Thursday, August 13, 2015

Fun Plant of the Day: Gooseberries!

These goosberries are ready to eat!
gooseberries grow in brambles and are wild in some places
They grow thorny canes with distinctive leaves

They have tiny pinkish green flowers
 Gooseberries are members of the currant family and are widespread in Europe and parts of North America. There are two main strains of wild ones: Ribes hirtellum (which is native to America) and Ribes grossularia (from the Causcaus Mountains and Northern Africa). Most of what we buy today are hybrids of the two.  Where I grew up in Nebraska, many homesteads, or places where the pioneers settled, have brambles of gooseberries growing wild long after the inhabitants of the homestead have gone. 

The fruits are soft, slightly sweet when ripe and so juicy!  They are excellent in desserts of any kind, but are mostly used in pies, tarts and such. Most gooseberries are harvested while they are still green and then sugar or honey is added to the dessert to help cut their sharp tartness.  They can be more tart than cranberries when green but are still plump and juicy. When you can manage to find ones that have fully ripened and are purple in the late summer / early fall, they are even good right off the stem. 
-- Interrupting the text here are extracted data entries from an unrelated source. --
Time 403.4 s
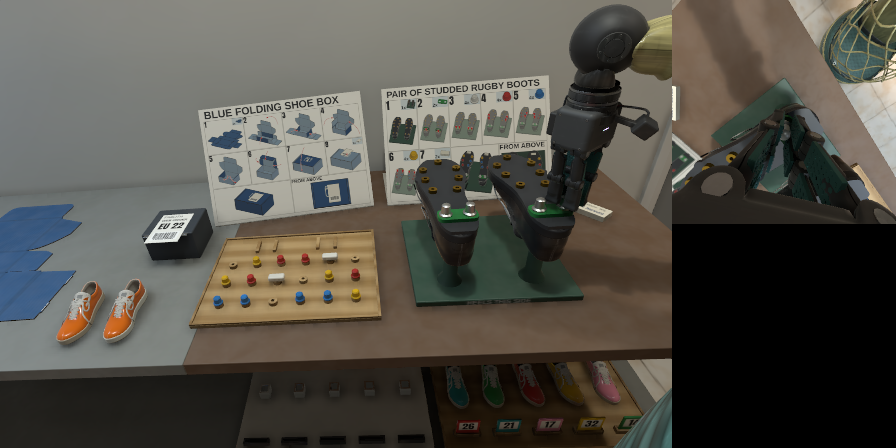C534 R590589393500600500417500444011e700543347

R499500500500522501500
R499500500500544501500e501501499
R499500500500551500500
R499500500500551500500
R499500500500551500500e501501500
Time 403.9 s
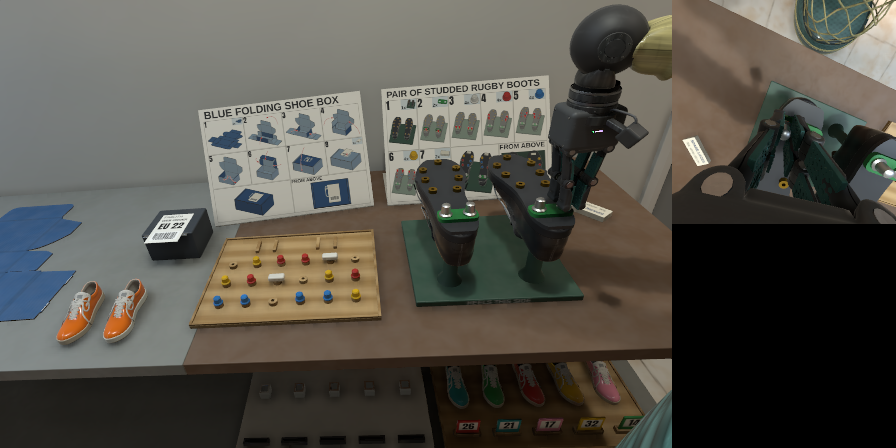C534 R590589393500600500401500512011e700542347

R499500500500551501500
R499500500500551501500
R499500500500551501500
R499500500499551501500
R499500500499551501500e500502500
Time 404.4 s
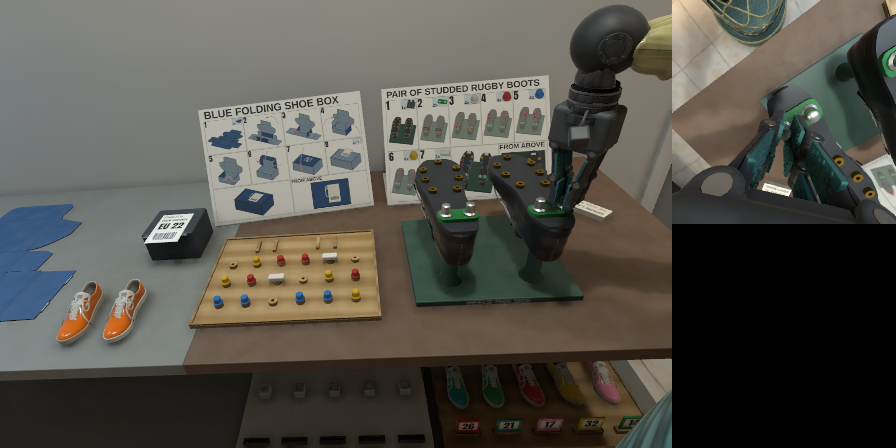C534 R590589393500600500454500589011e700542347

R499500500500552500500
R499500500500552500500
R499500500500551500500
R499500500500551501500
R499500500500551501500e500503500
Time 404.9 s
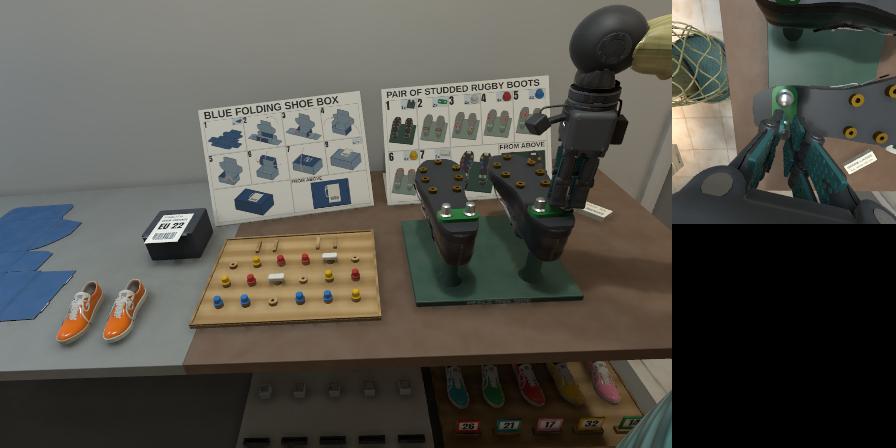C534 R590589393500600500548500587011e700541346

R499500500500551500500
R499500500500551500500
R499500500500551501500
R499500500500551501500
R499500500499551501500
Gooseberry anything is so hard to find in Las Vegas that I always look forward to looking for them when I visit my parent's ranch in Nebraska.  Once in a great while, DuPar's at the Golden Gate Casino has gooseberry pie, but that's the only place I've seen it.  If you've seen gooseberry desserts elsewhere in Las Vegas, let me know.  Another option is to buy canned or frozen gooseberries if you can find them and make your own dessert.  Here's one:

  • 4 cups gooseberries (fresh, frozen or canned can be used)*
  • 3/4 cup sugar (better yet, replace with 3/4 cup honey)*#
  • 1/4 all purpose flour (unbleached if you can get it)*
  • Pinch of salt
  • 1 tablespoon butter*
  • Pastry for double-crust pie (or already refrigerated pie crust) (Mom's 'secret' crust recipe adds cinnamon, nutmeg and a dash of sugar to the dough for a crust with actual flavor)
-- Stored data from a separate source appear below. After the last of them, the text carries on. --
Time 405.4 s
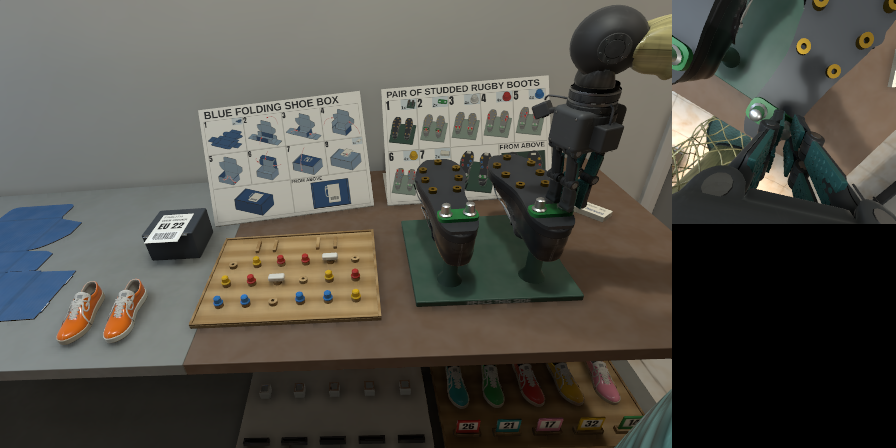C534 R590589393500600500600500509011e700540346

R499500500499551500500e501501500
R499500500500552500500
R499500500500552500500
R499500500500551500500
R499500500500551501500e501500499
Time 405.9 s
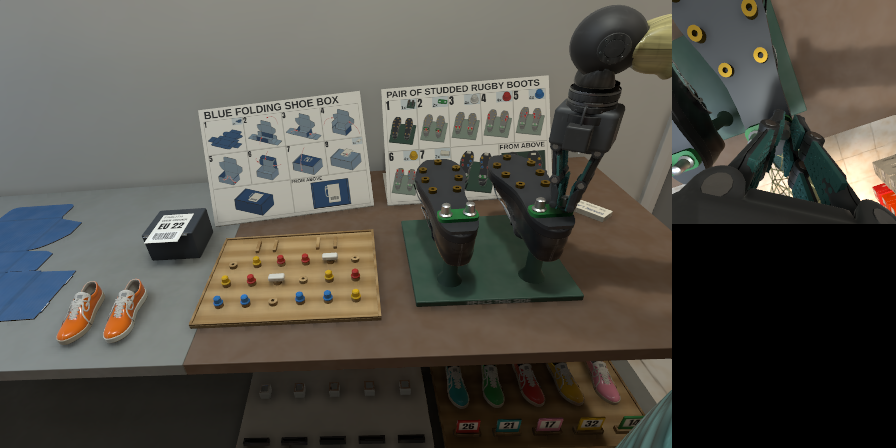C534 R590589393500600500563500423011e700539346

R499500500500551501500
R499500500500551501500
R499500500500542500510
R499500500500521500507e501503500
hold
    *May need a bit more than this at altitudes above 3,500 ft as many of us in the Southwest are.

    #May need less of this if you can get actually ripe, purple berries

  • Stem and wash gooseberries. Put in large mixing bowl. Combine sugar/honey, flour and salt in a smaller mixing bowl.
  • Add sugar/honey mixture to berries, then toss gently to coat the fruit. (if you use canned berries you can skip this step as they are already in syrup)
  • Fill a pastry-lined nine-inch pie plate with the gooseberry mixture; dot with butter. Adjust top crust. Seal and flute the edge with a fork. Make four slits in top of crust. Baste the crust with a butter and salt wash for a really golden brown crust. Cover crust with foil if desired.
  • Bake at 375 degrees F for 20 minutes (possibly longer if you live at elevations above 3,500 feet)
  • Remove foil and bake another 25 minutes or until golden brown.
  • Cool on a wire rack. (Cover with a tea cloth since we are in a low humidity environment here in the Southwest)

    If you have any recipes for gooseberries, please share them below.

They grow great in Nebraska, and further Northeast because they have cold winters with mild summers.  They can be grown with great care in the Southwest, but do best in areas of high elevation if you don't want to have to tend to them too much.  Here in Las Vegas, I would have to grow them as houseplants so that I could provide the shade, humidity and water they need.  They may survive outside in dappled full shade if they are near a water feature such as a waterfall or fountain, but they would have to be in containers to provide the well-drained slightly acidic soils that they are used to.  It could be a bit like trying to raise ferns here.  I'm sorely tempted to try it though as I so love the fruit that gooseberry brambles produce.

I've heard from folks at the Nevada Cooperative Extension Office that blackberries and boysenberries can be grown in Southern Nevada with enough irrigation and shade, but they didn't have any information about gooseberries.  If I decide to try it, I'll keep you posted on what happens.